Like any good toy dork, I was keenly aware of The Nightmare Before Christmas months before anyone saw it thanks to Tomart's Action Figure Digest - arguably the best thing you could read in the pre-internet world, just because of how much information it threw at you that you didn't realize you needed to know yet. The movie itself was a wonder, a mix of old-school holiday TV specials for kids with something that is largely hard to find elsewhere, notably that it's thematically older-skewing as it explores themes of failure and one of the worst things that happen to us as we grow up: being forced to examine and acknowledge our limitations. Sally was one of the film's leads, and unlike the film's hero she actually does get to grow more as a person and exceed her creator's intent by going from a sort of a ragdoll/Frankenstein's monster hybrid.
The figure itself has more in common with 1983 than 1993, but it does retail some elements of that original Hasbro release. Of course, with the dress' t-crotch joints and 5 points of articulation she feels more similar to Princess Leia Organa in Bespin Gown - which was a good choice. She can stand and sit quite nicely, and she can pass the Landspeeder Test. Maybe not the Bechdel Test, but it's a test.
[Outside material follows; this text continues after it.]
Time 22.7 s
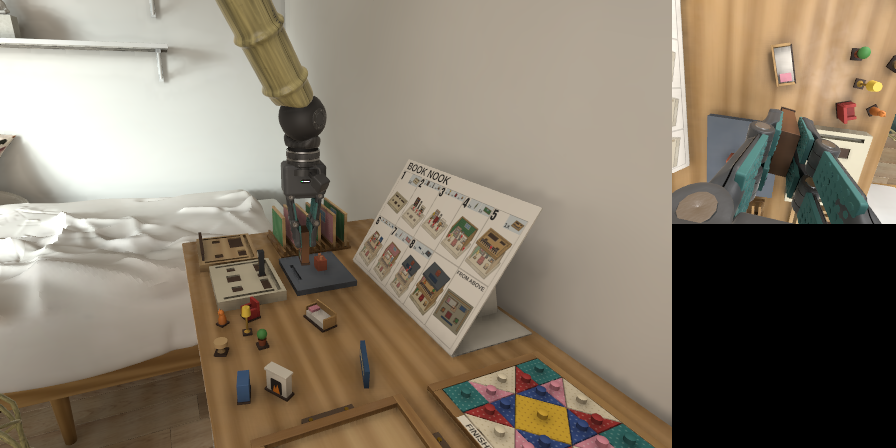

While most takes on Sally had sculpted, and painted, stitching this version does not. The elements are clearly tooled on the figure, but they're unpainted. Her eyes and lips are decorated, and her dress is vibrant and surprisingly off-model. I don't mean that as a hit against it, if anything it makes the figure truer to the ideals of what Kenner often did and that was to deliver a figure that looks like the character, but they weren't exactly hung up on getting everything correct. Today that sort of lack of attention is usually cause for a riot, but here it works. Things are basically where they should be, but remixed a bit and just a little bit off - I wouldn't have it any other way.
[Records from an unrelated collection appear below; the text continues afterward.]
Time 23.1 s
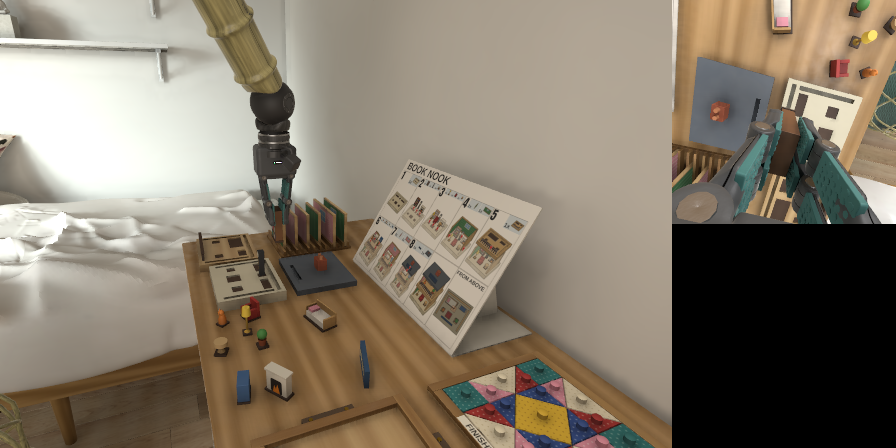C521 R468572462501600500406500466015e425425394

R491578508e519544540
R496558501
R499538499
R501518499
One knock against this format is that things like long hair impose limitations on movement. She has a working neck joint, but the hair prevents the range of mobility from being too good. It may as well not move, but I appreciate that they at least tried. That long, red hair is an important and memorable part of her character.
ReAction has delivered some interesting figures, but precious few accessories - and even fewer that are really interesting. I'm a little surprised Sally got two, with a slotted spoon that fits into her molded-shut right fist and a basket that goes in her left hand with no real problems.
Deco is pretty clean, but not perfect - again, this is sometimes a perk with this kind of figure. If it's too good, it seems phony. Her eyes and eyebrows are incredibly tight, but her stripes socks seem a little funny and the color on her dress isn't quite perfect - and it works for a patchwork like Sally. Tiny, unpainted stitching on her dress allows her to come together just like the movie, only... not quite like the movie. Her skin is molded in blue, so in many respects she does feel sort of like a refugee from the late 1980s or early 1990s... this is a figure that doesn't quite seem to be a perfect match for any era.
$10 figures from this movie are something of a no-brainer and I assume most of them will do pretty well for as long as Funko decides to keep cranking them out. I didn't have the funds or the space to justify collecting the original Hasbro run, but I jumped in on this line and hope they keep it going with a few figures each year. If you want a $10 Sally figure, this is a great one - you should snag it!